论文标题
改善了从缺失渠道恢复人口的算法
Improved Algorithms for Population Recovery from the Deletion Channel
论文作者
论文摘要
人口恢复问题要求一个人恢复$ n $ n $ bit字符串上未知的分布,允许从分布中汲取独立的噪音样本。最近,Ban等。 [BCF+19]研究了通过删除通道诱导噪声的问题。这个问题概括了著名的痕量重建问题,其中人们希望在删除频道下学习一个字符串。 Ban等。展示了如何使用$ \ exp \ big(n^{1/2} \ cdot(\ log n)^{o(\ ell)} \ big)$ samples $ \ exp \ big(n^{1/2} \ cdot(n^{1/2} \ big big)$样本。在这项工作中,我们仅使用$ \ exp \ big(\ tilde {o}(n^{1/3})\ cdot \ ell^2 \ big)$样品,通过开发[dos17,np17]的算法的高音类似物,哪些算法的较高词, $ \ exp \ big(\ tilde {o}(n^{1/3})\ big)$样本。
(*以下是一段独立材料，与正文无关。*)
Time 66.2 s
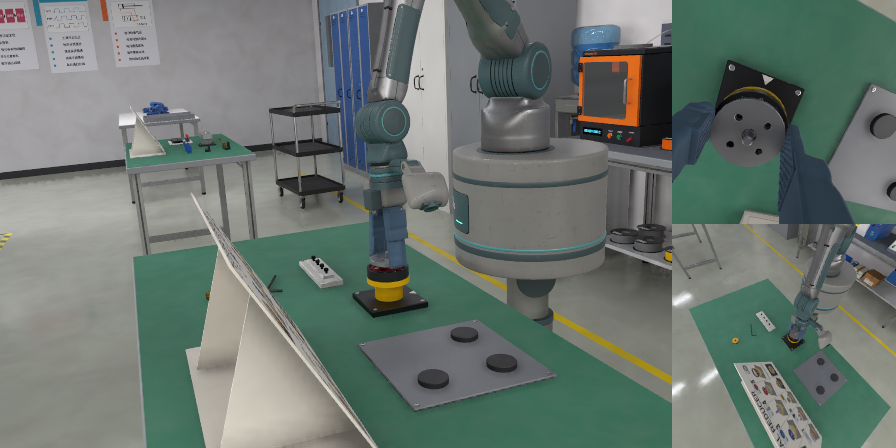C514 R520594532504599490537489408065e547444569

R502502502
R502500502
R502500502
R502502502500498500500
我们还为第一个算法提供了$ n $中的运行时次指数,以$ \ exp \ big(\ tilde {o}(n^{1/3})(n^{1/3})\ cdot \ ell^3 \ big)$ splice和时间。 值得注意的是,当$ \ ell = o(1)$时,我们对$ n $的依赖几乎与[DOS17,NP17]的上限匹配,并且我们将对$ \ ell $的依赖从doubly降低到单个指数。因此,我们能够学习大量的弦乐混合物:虽然Ban等人的算法只能学习$ o(\ log n/\ log log \ log \ log \ log n)$ strings的混合物,并具有较高的样品数量,但我们能够学习$ n^{o(1)$ \ exp $ \ exp $ \ big big big(1/3^y^lig)的混合物 时间。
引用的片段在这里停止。